Before KIP-62, there was only session.timeout.ms
(ie, Kafka 0.10.0
and earlier). max.poll.interval.ms
was introduced via KIP-62 (part of Kafka 0.10.1
).
KIP-62, decouples heartbeats from calls to poll()
via a background heartbeat thread, allowing for a longer processing time (ie, time between two consecutive poll()
) than heartbeat interval.
Assume processing a message takes 1 minute. If heartbeat and poll were coupled (ie, before KIP-62), you will need to set session.timeout.ms
larger than 1 minute to prevent consumer to time out. However, if a consumer dies, it also takes longer than 1 minute to detect the failed consumer.
KIP-62 decouples polling and heartbeat allowing to send heartbeats between two consecutive polls. Now you have two threads running, the heartbeat thread and the processing thread and thus, KIP-62 introduced a timeout for each. session.timeout.ms
is for the heartbeat thread while max.poll.interval.ms
is for the processing thread.
Assume, you set session.timeout.ms=30000
, thus, the consumer heartbeat thread must sent a heartbeat to the broker before this time expires. On the other hand, if processing of a single message takes 1 minutes, you can set max.poll.interval.ms
larger than one minute to give the processing thread more time to process a message.

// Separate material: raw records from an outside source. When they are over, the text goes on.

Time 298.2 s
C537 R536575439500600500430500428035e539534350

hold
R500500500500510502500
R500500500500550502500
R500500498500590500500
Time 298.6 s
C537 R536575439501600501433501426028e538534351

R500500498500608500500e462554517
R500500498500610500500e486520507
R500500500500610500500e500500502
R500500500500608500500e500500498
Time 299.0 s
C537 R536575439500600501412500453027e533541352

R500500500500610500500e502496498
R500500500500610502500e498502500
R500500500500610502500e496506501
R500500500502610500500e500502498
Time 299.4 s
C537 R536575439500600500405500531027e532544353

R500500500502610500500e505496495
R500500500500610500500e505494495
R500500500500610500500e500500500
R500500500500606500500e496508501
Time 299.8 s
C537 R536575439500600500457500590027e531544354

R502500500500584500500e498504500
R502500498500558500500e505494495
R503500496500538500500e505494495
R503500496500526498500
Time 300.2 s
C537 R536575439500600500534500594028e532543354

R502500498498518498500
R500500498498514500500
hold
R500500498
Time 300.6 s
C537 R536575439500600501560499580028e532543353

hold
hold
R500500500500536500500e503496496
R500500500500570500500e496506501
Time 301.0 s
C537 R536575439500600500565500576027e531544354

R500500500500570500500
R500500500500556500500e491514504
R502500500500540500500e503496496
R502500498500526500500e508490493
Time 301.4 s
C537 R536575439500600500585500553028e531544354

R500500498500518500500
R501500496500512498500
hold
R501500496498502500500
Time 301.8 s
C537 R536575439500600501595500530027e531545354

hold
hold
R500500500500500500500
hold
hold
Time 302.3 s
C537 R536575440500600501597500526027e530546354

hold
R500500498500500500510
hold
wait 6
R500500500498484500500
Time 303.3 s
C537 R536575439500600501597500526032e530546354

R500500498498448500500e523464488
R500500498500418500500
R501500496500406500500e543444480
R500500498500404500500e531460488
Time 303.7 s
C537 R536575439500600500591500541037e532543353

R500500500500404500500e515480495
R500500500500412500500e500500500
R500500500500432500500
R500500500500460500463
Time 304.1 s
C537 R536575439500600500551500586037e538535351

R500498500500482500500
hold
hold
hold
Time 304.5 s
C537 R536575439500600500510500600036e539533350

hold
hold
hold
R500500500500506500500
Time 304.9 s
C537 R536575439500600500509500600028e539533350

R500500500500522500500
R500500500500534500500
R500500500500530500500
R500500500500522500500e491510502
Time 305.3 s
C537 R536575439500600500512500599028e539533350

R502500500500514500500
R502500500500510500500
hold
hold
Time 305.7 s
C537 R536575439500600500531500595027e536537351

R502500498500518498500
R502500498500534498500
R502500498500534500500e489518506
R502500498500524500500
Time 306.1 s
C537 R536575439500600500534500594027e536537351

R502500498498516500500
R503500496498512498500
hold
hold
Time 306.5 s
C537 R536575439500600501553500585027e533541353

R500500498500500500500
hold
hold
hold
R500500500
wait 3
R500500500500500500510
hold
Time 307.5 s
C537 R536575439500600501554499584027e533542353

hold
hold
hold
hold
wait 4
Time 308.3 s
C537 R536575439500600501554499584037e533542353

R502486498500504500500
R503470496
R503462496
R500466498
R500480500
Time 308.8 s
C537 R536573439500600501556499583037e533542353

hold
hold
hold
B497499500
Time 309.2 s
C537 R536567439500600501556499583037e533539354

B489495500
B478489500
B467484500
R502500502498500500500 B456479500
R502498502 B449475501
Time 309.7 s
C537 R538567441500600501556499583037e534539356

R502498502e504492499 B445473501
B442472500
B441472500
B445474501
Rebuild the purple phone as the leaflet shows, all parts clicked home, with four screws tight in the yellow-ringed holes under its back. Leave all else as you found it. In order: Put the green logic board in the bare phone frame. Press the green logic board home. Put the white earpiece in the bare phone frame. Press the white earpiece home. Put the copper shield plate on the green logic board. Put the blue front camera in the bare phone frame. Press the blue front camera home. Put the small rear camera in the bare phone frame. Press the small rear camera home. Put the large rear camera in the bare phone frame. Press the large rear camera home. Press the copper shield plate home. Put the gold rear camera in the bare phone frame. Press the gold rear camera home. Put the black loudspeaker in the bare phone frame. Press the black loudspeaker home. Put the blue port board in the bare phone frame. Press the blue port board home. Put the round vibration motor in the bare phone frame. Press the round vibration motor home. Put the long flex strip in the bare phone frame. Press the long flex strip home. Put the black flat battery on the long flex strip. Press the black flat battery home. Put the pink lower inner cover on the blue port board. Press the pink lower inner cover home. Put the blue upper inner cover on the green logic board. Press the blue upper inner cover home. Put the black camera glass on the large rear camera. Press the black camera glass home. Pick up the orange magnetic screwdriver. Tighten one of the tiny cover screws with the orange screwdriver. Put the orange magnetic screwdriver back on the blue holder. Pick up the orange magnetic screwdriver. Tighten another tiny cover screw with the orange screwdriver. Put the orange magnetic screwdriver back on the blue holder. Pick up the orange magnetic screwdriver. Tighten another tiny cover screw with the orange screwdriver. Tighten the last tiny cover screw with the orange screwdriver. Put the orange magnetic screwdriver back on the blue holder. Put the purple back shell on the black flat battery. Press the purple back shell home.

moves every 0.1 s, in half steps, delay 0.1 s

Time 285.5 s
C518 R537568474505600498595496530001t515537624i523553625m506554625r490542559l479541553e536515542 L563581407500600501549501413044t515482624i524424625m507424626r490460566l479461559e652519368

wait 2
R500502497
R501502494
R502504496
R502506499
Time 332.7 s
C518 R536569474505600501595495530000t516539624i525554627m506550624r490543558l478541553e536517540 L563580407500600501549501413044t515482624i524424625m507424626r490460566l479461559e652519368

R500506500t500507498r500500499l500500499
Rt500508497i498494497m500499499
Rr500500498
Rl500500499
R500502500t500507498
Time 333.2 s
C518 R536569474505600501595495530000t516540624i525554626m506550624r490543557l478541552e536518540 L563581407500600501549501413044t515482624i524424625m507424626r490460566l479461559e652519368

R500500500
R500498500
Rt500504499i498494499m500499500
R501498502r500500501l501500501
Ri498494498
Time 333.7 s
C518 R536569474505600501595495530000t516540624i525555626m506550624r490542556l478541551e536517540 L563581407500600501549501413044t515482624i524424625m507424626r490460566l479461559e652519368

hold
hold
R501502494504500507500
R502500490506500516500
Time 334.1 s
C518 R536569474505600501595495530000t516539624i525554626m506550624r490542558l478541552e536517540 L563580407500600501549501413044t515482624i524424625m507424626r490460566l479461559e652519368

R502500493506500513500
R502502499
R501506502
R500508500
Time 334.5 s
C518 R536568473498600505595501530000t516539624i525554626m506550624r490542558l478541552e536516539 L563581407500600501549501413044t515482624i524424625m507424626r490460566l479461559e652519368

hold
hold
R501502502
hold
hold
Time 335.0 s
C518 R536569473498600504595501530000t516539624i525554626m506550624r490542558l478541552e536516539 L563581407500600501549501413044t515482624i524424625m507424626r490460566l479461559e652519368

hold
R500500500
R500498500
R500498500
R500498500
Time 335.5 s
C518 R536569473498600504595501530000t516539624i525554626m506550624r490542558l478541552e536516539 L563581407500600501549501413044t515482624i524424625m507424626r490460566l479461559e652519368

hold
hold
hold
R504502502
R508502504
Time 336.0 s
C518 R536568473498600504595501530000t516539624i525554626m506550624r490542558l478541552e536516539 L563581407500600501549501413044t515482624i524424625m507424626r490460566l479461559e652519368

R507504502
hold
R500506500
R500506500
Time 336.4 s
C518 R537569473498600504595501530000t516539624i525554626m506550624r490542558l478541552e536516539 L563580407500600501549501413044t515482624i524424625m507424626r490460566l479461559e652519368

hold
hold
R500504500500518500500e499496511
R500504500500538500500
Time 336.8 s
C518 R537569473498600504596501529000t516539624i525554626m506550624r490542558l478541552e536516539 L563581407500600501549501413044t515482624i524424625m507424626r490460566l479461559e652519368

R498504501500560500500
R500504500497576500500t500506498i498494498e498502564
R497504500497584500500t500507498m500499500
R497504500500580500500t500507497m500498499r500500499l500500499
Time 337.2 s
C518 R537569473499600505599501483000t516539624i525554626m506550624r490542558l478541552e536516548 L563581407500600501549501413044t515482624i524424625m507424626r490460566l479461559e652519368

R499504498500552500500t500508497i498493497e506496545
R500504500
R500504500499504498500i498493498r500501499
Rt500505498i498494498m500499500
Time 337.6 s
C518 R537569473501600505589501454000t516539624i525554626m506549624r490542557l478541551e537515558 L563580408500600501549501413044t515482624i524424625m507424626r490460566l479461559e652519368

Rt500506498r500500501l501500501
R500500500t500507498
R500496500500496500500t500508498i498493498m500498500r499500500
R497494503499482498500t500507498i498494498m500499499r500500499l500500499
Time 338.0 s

If the processing thread dies, it takes max.poll.interval.ms
to detect this. However, if the whole consumer dies (and a dying processing thread most likely crashes the whole consumer including the heartbeat thread), it takes only session.timeout.ms
to detect it.
The idea is, to allow for a quick detection of a failing consumer even if processing itself takes quite long.
Implementation Detail
The new timeout max.poll.interval.ms
is mainly a client side concept: if poll()
is not called within max.poll.interval.ms
, the heartbeat thread will detect this case and send a leave-group request to the broker. -- max.poll.interval.ms
is still relevant for consumer group rebalances: if a rebalance is triggered, consumers have max.poll.interval.ms
time to re-join the group by calling poll()
client side which triggers a join-group request.